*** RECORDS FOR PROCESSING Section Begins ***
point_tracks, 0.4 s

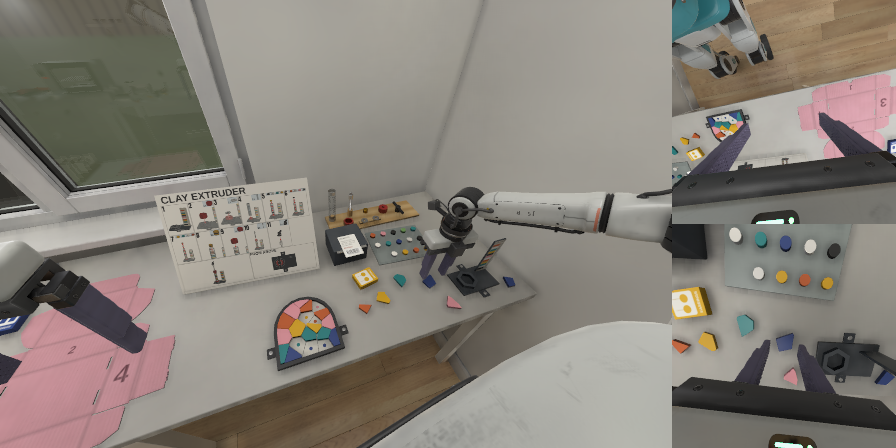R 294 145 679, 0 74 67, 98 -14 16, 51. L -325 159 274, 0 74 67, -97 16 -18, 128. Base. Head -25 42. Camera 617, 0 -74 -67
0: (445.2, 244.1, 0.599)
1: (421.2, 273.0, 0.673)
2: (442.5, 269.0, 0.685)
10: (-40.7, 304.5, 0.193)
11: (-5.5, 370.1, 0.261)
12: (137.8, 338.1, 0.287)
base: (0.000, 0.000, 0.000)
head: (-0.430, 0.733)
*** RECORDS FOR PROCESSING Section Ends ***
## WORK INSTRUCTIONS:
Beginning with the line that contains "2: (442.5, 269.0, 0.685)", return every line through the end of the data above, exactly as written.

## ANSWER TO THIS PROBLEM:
2: (442.5, 269.0, 0.685)
10: (-40.7, 304.5, 0.193)
11: (-5.5, 370.1, 0.261)
12: (137.8, 338.1, 0.287)
base: (0.000, 0.000, 0.000)
head: (-0.430, 0.733)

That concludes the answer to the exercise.